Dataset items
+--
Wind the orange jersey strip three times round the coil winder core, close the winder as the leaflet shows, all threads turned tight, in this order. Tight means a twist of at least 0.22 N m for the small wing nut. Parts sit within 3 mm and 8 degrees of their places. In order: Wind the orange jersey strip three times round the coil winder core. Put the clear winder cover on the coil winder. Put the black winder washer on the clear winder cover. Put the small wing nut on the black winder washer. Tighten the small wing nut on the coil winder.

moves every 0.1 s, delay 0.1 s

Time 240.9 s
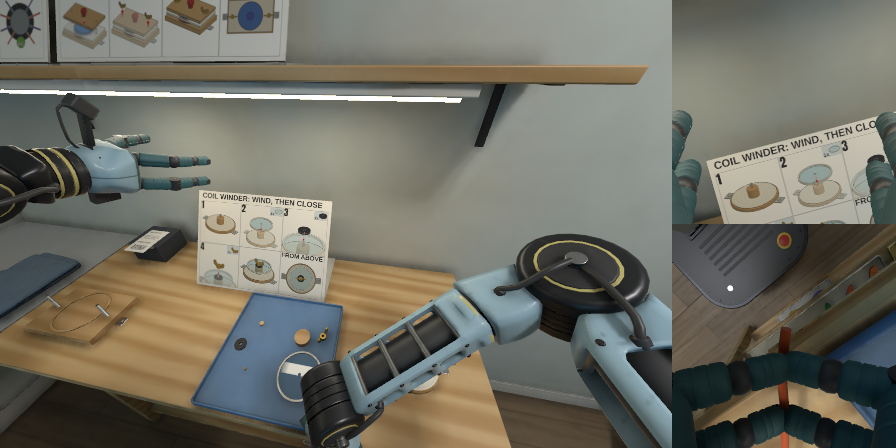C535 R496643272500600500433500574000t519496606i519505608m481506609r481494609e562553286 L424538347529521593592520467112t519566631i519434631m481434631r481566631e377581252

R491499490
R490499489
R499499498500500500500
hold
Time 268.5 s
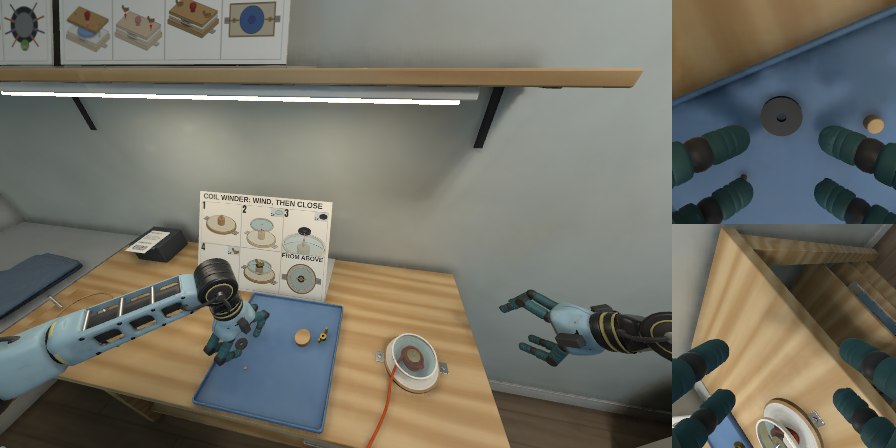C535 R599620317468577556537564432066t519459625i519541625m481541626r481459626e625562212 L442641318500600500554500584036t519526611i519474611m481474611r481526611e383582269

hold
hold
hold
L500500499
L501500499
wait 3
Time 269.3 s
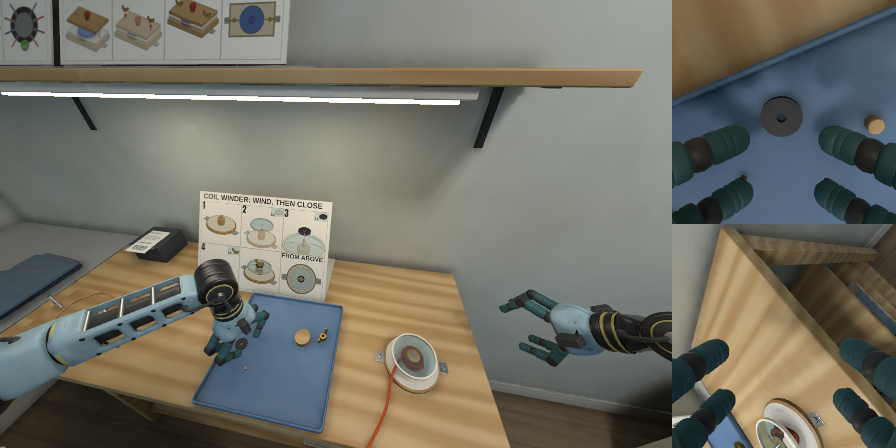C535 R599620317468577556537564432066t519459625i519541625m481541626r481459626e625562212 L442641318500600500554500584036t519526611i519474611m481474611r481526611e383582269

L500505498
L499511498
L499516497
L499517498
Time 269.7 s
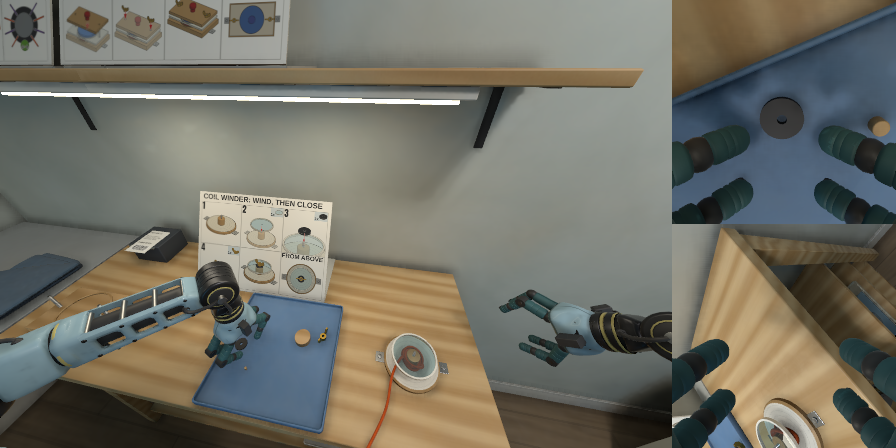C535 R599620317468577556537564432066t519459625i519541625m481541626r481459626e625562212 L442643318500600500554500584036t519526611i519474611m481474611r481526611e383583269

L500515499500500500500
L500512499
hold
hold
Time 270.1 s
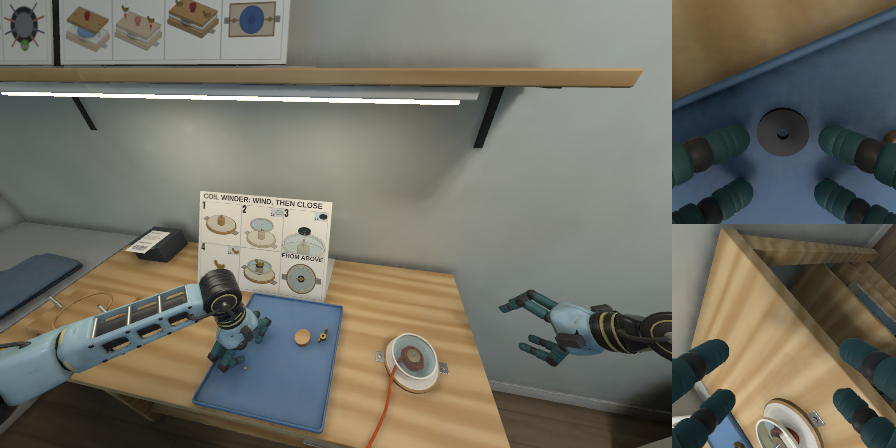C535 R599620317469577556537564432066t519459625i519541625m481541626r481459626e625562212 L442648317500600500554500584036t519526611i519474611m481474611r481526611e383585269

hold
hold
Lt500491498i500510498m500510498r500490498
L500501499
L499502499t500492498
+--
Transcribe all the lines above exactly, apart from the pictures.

Wind the orange jersey strip three times round the coil winder core, close the winder as the leaflet shows, all threads turned tight, in this order. Tight means a twist of at least 0.22 N m for the small wing nut. Parts sit within 3 mm and 8 degrees of their places. In order: Wind the orange jersey strip three times round the coil winder core. Put the clear winder cover on the coil winder. Put the black winder washer on the clear winder cover. Put the small wing nut on the black winder washer. Tighten the small wing nut on the coil winder.

moves every 0.1 s, delay 0.1 s

Time 240.9 s
C535 R496643272500600500433500574000t519496606i519505608m481506609r481494609e562553286 L424538347529521593592520467112t519566631i519434631m481434631r481566631e377581252

R491499490
R490499489
R499499498500500500500
hold
Time 268.5 s
C535 R599620317468577556537564432066t519459625i519541625m481541626r481459626e625562212 L442641318500600500554500584036t519526611i519474611m481474611r481526611e383582269

hold
hold
hold
L500500499
L501500499
wait 3
Time 269.3 s
C535 R599620317468577556537564432066t519459625i519541625m481541626r481459626e625562212 L442641318500600500554500584036t519526611i519474611m481474611r481526611e383582269

L500505498
L499511498
L499516497
L499517498
Time 269.7 s
C535 R599620317468577556537564432066t519459625i519541625m481541626r481459626e625562212 L442643318500600500554500584036t519526611i519474611m481474611r481526611e383583269

L500515499500500500500
L500512499
hold
hold
Time 270.1 s
C535 R599620317469577556537564432066t519459625i519541625m481541626r481459626e625562212 L442648317500600500554500584036t519526611i519474611m481474611r481526611e383585269

hold
hold
Lt500491498i500510498m500510498r500490498
L500501499
L499502499t500492498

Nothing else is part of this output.